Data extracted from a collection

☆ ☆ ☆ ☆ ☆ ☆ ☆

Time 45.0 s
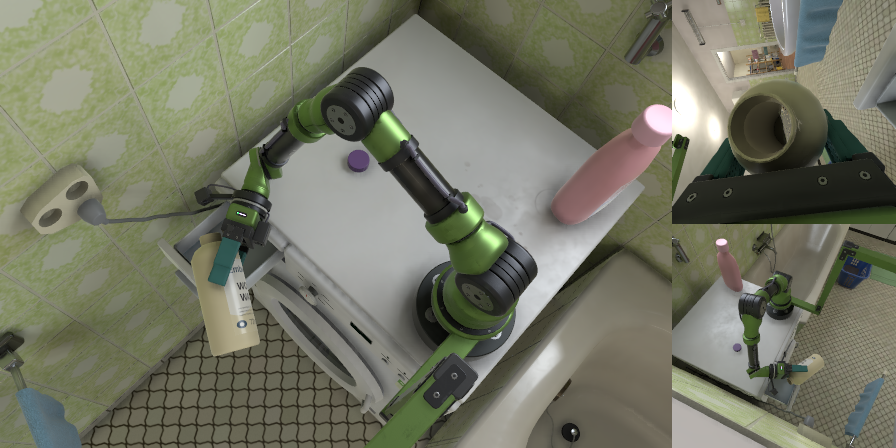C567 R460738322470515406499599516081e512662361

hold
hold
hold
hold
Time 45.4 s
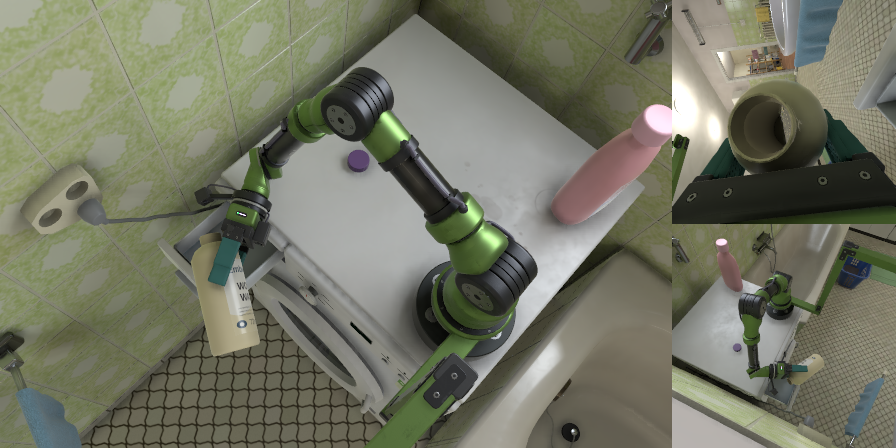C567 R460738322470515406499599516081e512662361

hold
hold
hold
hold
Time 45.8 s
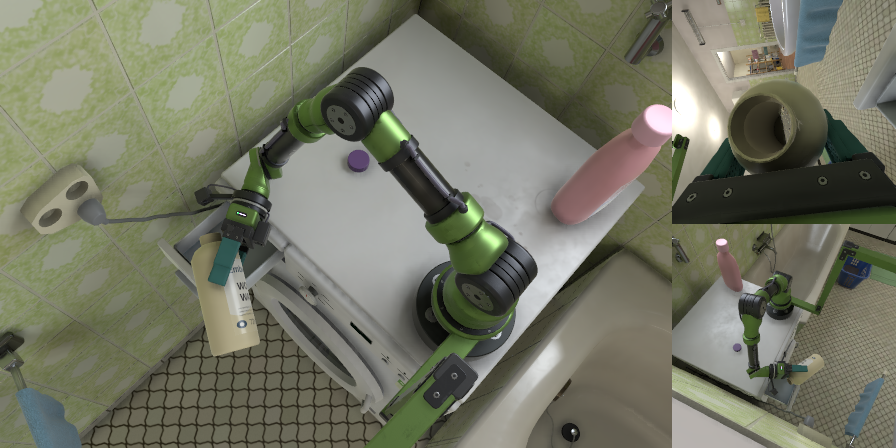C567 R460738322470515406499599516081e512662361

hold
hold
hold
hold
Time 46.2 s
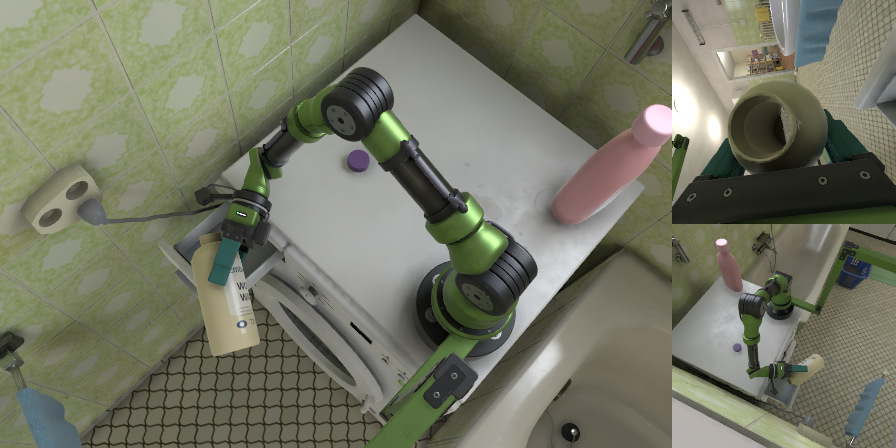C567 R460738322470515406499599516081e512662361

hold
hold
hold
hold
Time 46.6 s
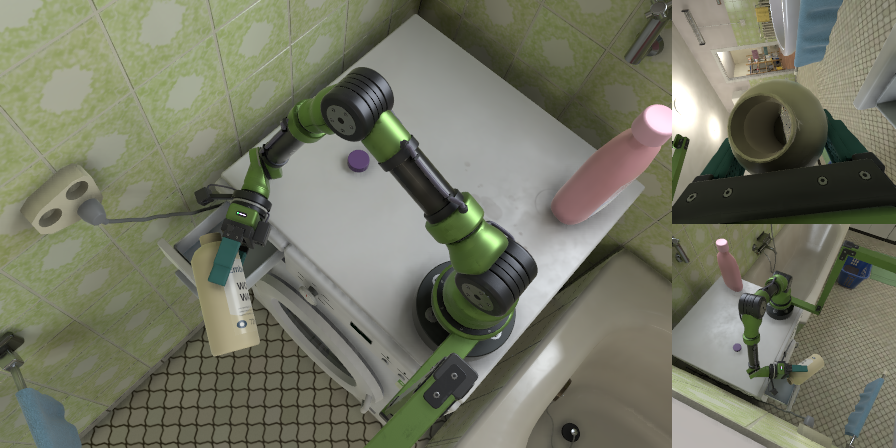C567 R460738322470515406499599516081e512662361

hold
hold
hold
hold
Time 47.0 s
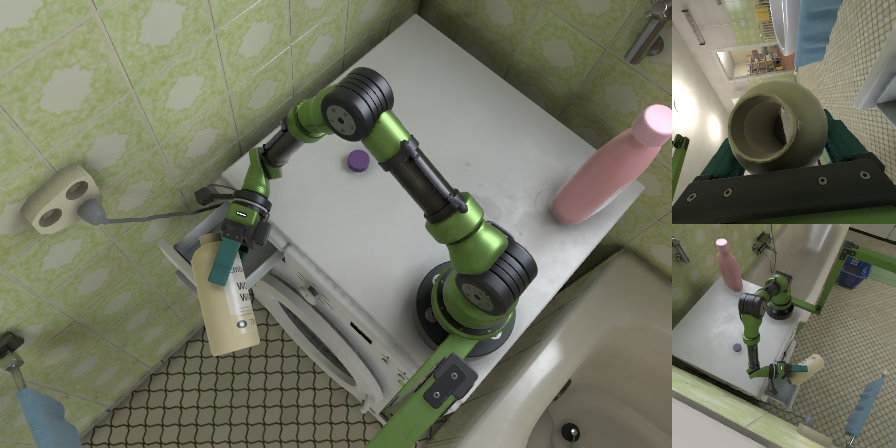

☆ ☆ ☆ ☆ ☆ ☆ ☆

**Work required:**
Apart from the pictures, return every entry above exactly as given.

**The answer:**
Time 45.0 s
C567 R460738322470515406499599516081e512662361

hold
hold
hold
hold
Time 45.4 s
C567 R460738322470515406499599516081e512662361

hold
hold
hold
hold
Time 45.8 s
C567 R460738322470515406499599516081e512662361

hold
hold
hold
hold
Time 46.2 s
C567 R460738322470515406499599516081e512662361

hold
hold
hold
hold
Time 46.6 s
C567 R460738322470515406499599516081e512662361

hold
hold
hold
hold
Time 47.0 s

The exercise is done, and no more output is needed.